Pour recruter les personnes chargées de transporter les bagages, les organisateurs utiliseraient notamment les réseaux sociaux. Les annonces peuvent prendre l’apparence d’offres d’emploi classiques, avec une présentation suffisamment professionnelle pour ne pas éveiller immédiatement les soupçons.
L’une des méthodes rapportées consiste à présenter l’activité comme de l’achat et de la revente de smartphones. Le profil recherché est décrit avec des qualités ordinaires : personne sérieuse, ponctuelle et digne de confiance.
Le candidat se voit ensuite proposer un déplacement à l’étranger dont les principaux frais seraient assumés par ceux qui organisent le voyage. Du temps libre peut également être prévu afin que le séjour ressemble réellement à des vacances.

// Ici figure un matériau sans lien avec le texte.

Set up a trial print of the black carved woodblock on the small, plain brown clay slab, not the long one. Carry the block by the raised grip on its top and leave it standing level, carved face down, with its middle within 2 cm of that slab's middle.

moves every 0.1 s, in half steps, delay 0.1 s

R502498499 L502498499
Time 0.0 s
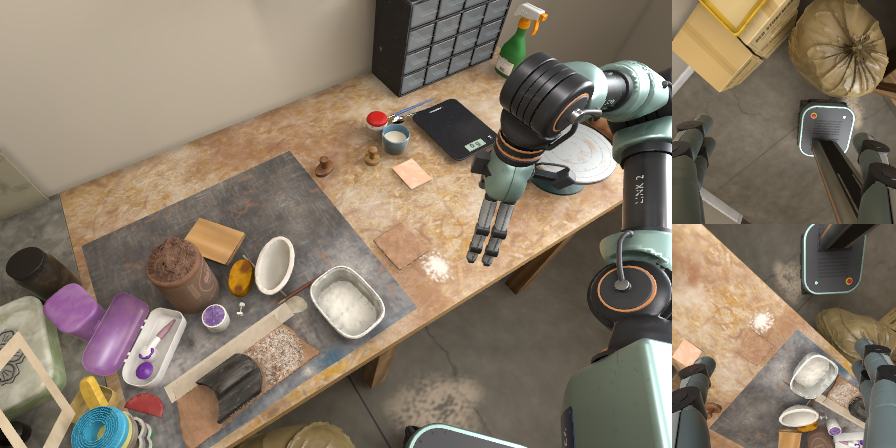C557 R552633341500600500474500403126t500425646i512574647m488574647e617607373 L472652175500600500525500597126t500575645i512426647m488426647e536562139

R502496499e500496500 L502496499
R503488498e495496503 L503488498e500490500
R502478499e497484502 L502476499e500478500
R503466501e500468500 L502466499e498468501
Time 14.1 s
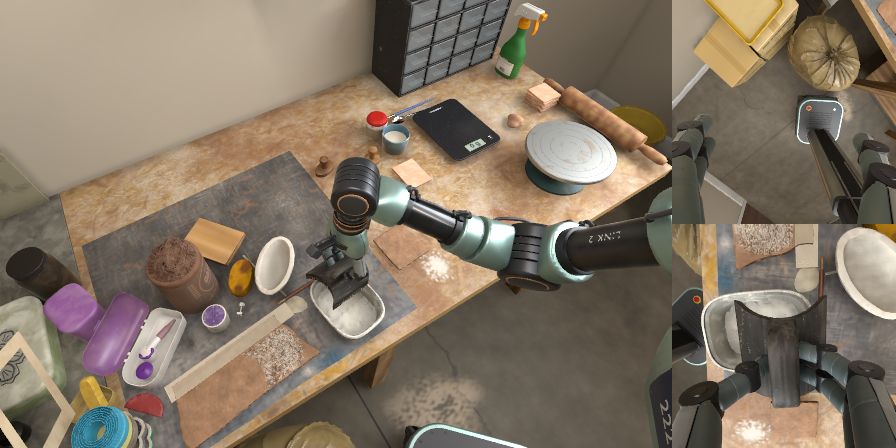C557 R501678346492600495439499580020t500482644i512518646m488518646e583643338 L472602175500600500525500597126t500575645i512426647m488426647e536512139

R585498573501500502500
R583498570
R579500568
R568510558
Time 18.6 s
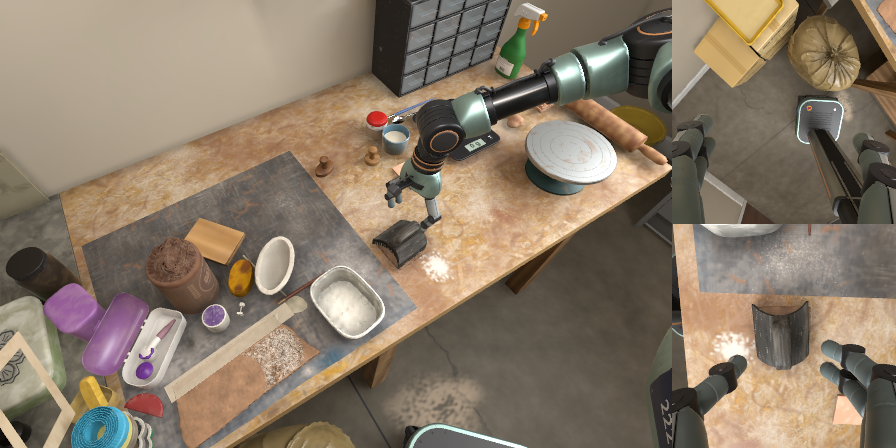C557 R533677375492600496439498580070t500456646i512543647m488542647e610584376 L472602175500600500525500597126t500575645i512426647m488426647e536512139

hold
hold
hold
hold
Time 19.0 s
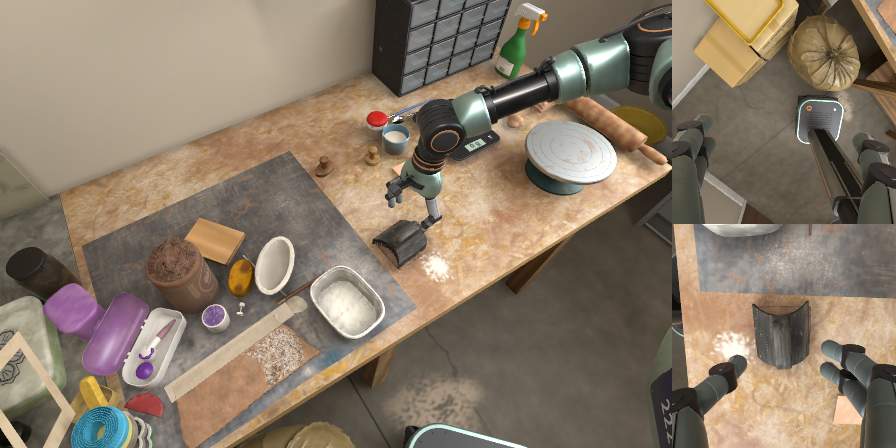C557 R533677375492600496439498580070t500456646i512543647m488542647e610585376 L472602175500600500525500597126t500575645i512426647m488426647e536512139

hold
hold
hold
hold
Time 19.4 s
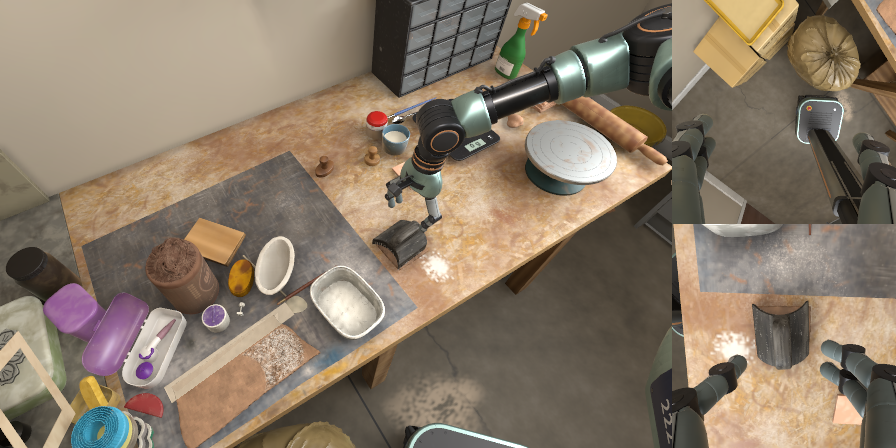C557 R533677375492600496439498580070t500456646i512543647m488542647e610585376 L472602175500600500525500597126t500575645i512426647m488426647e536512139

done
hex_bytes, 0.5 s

Le service demandé en retour paraît relativement limité : revenir avec une valise contenant prétendument des appareils électroniques ou d’autres marchandises.
Cette présentation permettrait de diminuer la méfiance des candidats. Le voyageur peut avoir l’impression de rendre simplement un service logistique en échange d’un séjour financé, sans imaginer qu’il pourrait devenir le maillon d’un trafic international.
Selon Me Sarah Georgette, avocate spécialisée dans la cybercriminalité interrogée par RTL, les personnes derrière ces dispositifs chercheraient particulièrement à atteindre des jeunes susceptibles d’être attirés par une opportunité financière ou un voyage inaccessible autrement.
Les techniques employées deviennent également plus sophistiquées. Des outils utilisant l’intelligence artificielle peuvent servir à produire des contenus plus convaincants, qu’il s’agisse des textes, des visuels ou de la présentation générale d’une prétendue entreprise.
L’objectif consiste à donner suffisamment de crédibilité à l’offre pour que la personne recrutée ne remette pas immédiatement en question les conditions exceptionnellement avantageuses proposées.
Une découverte à l’aéroport aux conséquences judiciaires considérables

Le piège prend toute son ampleur lorsque le bagage est contrôlé. À ce moment-là, le voyageur est physiquement en possession d’une valise contenant une quantité parfois très importante de stupéfiants, indépendamment de ce qui lui avait été affirmé auparavant.